Once the system architecture is modeled, you can run drive cycle and transient simulations to study how the coolant and refrigerant loops interact during fast charging, cold soak starts, and steep grade climbs. You can also compare active, passive, and hybrid cooling strategies; size pumps, cooling plates, and heat exchangers for worst-case scenarios; and understand trade-offs between liquid, refrigerant-based, and air-assisted cooling strategies. These simulations help you quantify how cabin heating and cooling loads affect vehicle range and evaluate the performance benefits of heat pump operation relative to resistive heating. By exploring these trade-offs in a single modeling environment, you can assess alternative thermal architectures and design systems that meet performance and efficiency requirements.

Design Controls for EV Thermal Management

EV thermal management means managing battery, motor, power electronics, and cabin temperatures as ambient conditions, power demand, and comfort requirements change. Simulink^® provides a structured environment for developing control strategies using Model-Based Design, enabling engineers to design closed-loop controls that combine feedforward and PID techniques for valve actuation, mass flow (pump) control, and heat exchange path selection. The same environment also supports more advanced approaches—such as dynamic programming—for predictive thermal management. With Stateflow^®, you can define supervisory logic that manages transitions between operating modes based on battery temperature, ambient conditions, and operating constraints.

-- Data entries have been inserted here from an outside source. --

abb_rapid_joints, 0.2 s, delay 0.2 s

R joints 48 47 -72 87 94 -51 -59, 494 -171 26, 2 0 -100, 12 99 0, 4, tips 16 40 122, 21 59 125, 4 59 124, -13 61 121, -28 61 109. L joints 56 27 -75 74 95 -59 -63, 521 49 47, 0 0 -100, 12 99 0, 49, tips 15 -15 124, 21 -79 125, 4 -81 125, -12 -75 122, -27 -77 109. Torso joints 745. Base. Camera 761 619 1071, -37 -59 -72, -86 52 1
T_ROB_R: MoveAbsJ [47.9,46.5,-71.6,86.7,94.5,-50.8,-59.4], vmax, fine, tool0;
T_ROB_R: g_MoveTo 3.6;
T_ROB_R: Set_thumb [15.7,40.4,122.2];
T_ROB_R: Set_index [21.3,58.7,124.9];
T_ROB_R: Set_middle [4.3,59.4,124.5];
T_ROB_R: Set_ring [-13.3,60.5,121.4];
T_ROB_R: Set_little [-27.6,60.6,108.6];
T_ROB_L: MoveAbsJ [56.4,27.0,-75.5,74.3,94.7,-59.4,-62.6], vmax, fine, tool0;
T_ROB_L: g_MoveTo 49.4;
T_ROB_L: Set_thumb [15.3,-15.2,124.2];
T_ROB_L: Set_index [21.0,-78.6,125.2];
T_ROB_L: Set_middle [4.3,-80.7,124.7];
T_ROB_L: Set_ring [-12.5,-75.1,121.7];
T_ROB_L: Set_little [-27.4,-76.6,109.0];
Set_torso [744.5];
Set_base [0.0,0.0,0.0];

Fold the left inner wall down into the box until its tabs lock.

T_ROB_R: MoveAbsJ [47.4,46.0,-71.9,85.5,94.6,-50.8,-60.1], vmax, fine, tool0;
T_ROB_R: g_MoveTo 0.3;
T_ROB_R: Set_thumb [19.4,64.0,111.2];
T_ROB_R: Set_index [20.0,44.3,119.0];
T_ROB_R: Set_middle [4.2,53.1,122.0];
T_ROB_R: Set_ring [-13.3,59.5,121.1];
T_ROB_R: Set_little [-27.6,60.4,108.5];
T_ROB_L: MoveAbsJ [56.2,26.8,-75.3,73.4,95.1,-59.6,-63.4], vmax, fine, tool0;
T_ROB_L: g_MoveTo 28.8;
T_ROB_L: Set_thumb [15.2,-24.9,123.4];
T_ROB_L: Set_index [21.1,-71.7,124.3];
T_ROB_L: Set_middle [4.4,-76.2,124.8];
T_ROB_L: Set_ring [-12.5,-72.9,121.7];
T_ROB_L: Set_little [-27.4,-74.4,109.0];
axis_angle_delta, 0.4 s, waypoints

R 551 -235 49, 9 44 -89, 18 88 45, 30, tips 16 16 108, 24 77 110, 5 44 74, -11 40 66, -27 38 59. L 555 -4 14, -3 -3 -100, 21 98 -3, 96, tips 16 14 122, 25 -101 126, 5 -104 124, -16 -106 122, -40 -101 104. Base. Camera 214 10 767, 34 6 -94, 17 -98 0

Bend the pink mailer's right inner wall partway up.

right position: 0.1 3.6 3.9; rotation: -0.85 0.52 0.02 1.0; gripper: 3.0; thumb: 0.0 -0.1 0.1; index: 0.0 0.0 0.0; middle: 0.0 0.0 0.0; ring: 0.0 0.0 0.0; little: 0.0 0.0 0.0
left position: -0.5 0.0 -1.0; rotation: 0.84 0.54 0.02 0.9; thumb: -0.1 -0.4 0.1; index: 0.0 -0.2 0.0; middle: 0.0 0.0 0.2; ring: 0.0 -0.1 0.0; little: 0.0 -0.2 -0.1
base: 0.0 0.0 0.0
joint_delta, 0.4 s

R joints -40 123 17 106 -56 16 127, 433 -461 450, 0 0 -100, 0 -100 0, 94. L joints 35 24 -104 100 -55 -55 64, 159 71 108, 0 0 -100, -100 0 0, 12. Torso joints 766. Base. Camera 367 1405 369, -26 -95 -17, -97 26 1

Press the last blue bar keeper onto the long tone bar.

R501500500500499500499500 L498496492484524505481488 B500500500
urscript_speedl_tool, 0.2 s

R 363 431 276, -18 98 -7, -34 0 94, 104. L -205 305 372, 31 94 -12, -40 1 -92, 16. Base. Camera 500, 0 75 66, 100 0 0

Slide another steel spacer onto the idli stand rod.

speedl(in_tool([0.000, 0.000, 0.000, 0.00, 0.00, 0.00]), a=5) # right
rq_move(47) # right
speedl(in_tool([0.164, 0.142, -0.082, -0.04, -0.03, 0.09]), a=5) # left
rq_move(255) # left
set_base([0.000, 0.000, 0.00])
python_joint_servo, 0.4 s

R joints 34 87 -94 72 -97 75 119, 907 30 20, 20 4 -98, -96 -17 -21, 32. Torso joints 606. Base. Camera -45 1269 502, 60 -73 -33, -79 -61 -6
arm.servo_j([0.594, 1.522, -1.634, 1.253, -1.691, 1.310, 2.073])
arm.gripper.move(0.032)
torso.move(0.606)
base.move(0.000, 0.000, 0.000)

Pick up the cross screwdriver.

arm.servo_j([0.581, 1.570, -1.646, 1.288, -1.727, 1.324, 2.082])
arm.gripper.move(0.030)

By integrating physical models and control logic in one simulation environment, you can design and test supervisory thermal strategies earlier in the development cycle, reducing costly hardware changes. You can evaluate how and when to derate torque or charging power as thermal limits are approached, quantify how different operating modes affect energy consumption and vehicle range, and run rapid what‑if studies across drive cycles and ambient conditions. You can also refine control strategies to meet performance, safety, and efficiency targets with greater confidence ahead of vehicle or hardware-in-the-loop (HIL) testing.

Create ROMs, Generate Code, and Perform HIL Testing

With Simulink, Embedded Coder^®, and HDL Coder™, you can generate efficient C/C++ or HDL code from your control algorithms and generate code from your Simscape plant model for rapid prototyping and real-time execution on dSPACE^®, Speedgoat^®, and other HIL platforms. By exercising your thermal management strategy in a real-time environment before physical testing, you can confirm safe operating behavior, assess derating and mode transitions, and reduce reliance on costly, risk-prone hardware tests.

Complex thermal management system models may not always be capable of running in real time due to the highly nonlinear nature of the governing equations of thermofluid systems. To perform HIL testing with such a model, you can create data-driven reduced-order models (ROMs) out of the most numerically challenging parts of the physical model. By simplifying complex dynamics into a more manageable form, ROMs enable engineers to perform simulations while maintaining the accuracy needed for effective controller validation.

Engineers can design robust and efficient EV thermal management systems using MATLAB, Simulink, Simscape, and Simscape Fluids. By leveraging simulation and virtual testing, teams can accelerate development cycles, enhance reliability, and reduce physical prototyping costs. As safety requirements grow and expectations around component performance and longevity increase, MathWorks solutions empower engineers to advance thermal management technologies and develop EVs that are safer, more efficient, and longer lasting.